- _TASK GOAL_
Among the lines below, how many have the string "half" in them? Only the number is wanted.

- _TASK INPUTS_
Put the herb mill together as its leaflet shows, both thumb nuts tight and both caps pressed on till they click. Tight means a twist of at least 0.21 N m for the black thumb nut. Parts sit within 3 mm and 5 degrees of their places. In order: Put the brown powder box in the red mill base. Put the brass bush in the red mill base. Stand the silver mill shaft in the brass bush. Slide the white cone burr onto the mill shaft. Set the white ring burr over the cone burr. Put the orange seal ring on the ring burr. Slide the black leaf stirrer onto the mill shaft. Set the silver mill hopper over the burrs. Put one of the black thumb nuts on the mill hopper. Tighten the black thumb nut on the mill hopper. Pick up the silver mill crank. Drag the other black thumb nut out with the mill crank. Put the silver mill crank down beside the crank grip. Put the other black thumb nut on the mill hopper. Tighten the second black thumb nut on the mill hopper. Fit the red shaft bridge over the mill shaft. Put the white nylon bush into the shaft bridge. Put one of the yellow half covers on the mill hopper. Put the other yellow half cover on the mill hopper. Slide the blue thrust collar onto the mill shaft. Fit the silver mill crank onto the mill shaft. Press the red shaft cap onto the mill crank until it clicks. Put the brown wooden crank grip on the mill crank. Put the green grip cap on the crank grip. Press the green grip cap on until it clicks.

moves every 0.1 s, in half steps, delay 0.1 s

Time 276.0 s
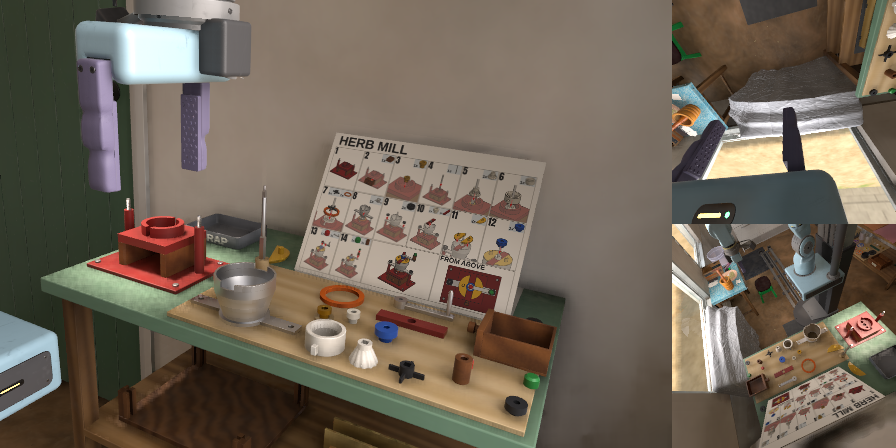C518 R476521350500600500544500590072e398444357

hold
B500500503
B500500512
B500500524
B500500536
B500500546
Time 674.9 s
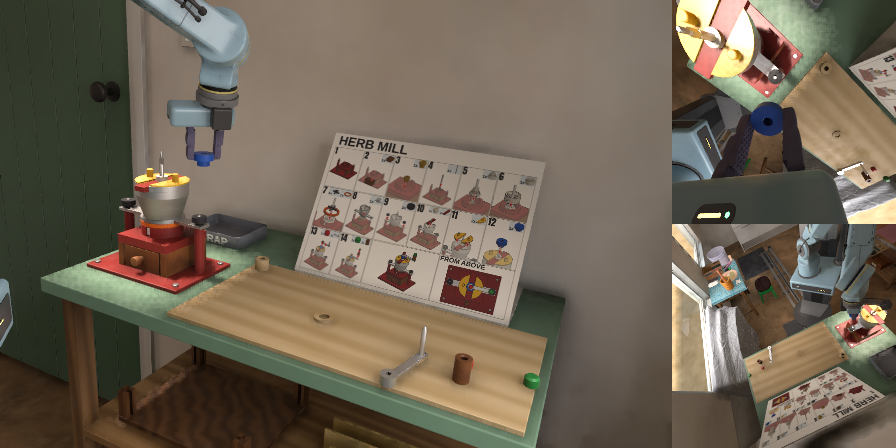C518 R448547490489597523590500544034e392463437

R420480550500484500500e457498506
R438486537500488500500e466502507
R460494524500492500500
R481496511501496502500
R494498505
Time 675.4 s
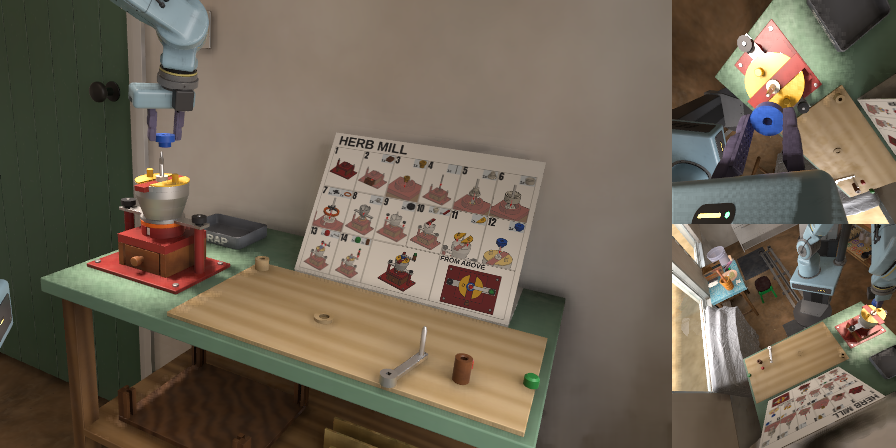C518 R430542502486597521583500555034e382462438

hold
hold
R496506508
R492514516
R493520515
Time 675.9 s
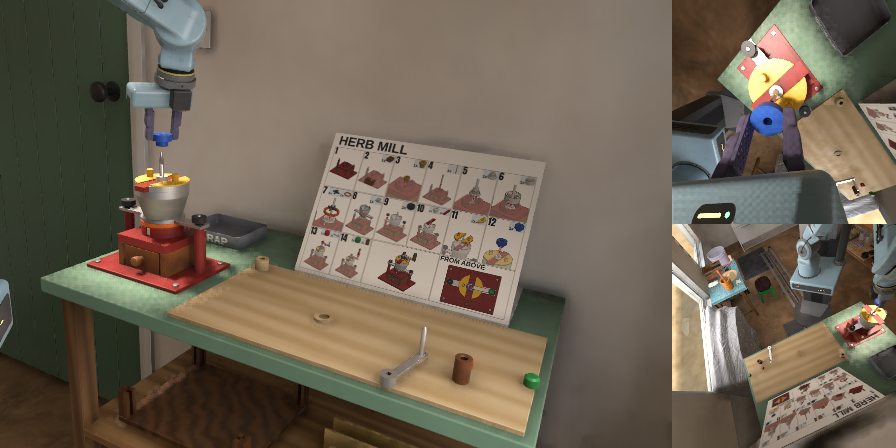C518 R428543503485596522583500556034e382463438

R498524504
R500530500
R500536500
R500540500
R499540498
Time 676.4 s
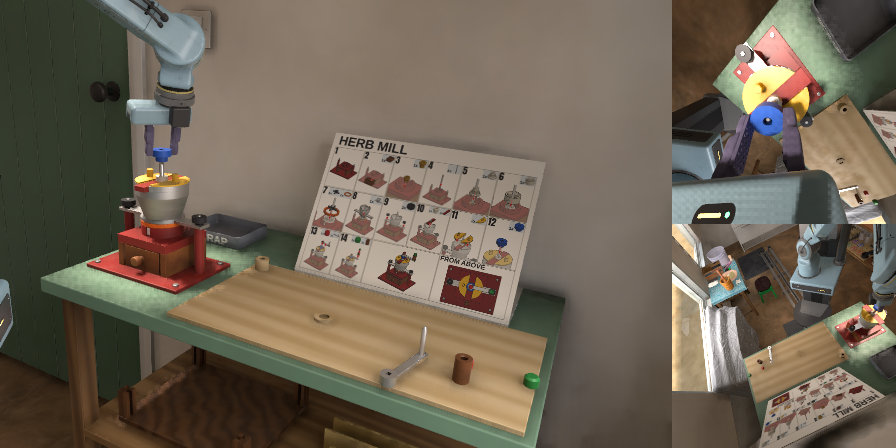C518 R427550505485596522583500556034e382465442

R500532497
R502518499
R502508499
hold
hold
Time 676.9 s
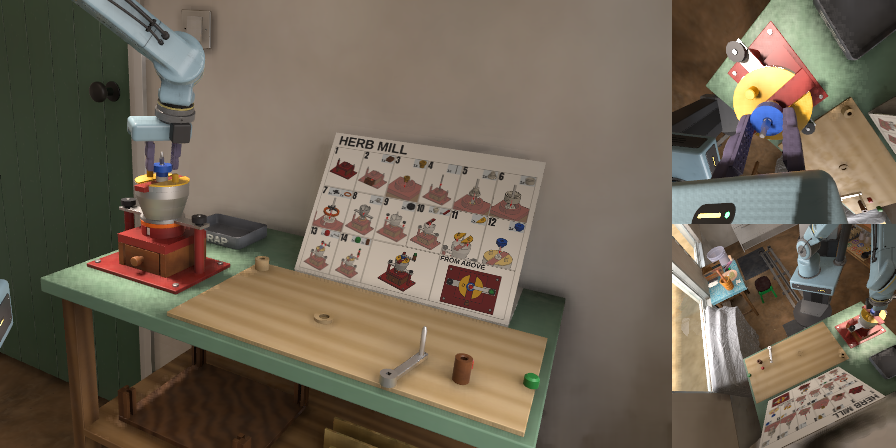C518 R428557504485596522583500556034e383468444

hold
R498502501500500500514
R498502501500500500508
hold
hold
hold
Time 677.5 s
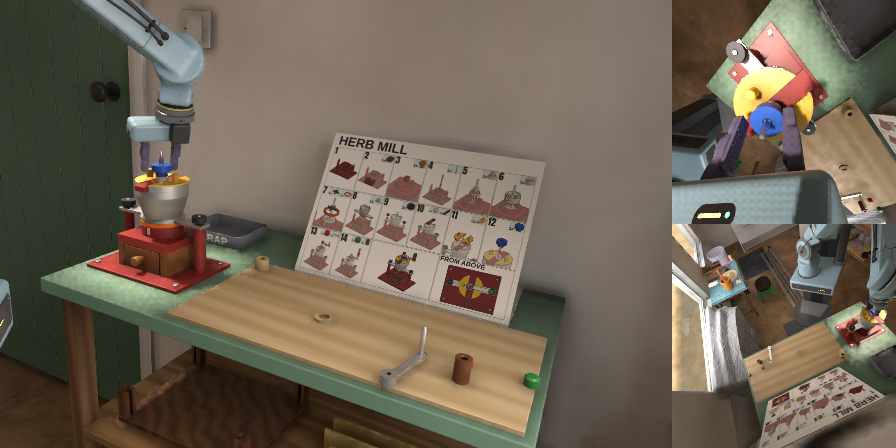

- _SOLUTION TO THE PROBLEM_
2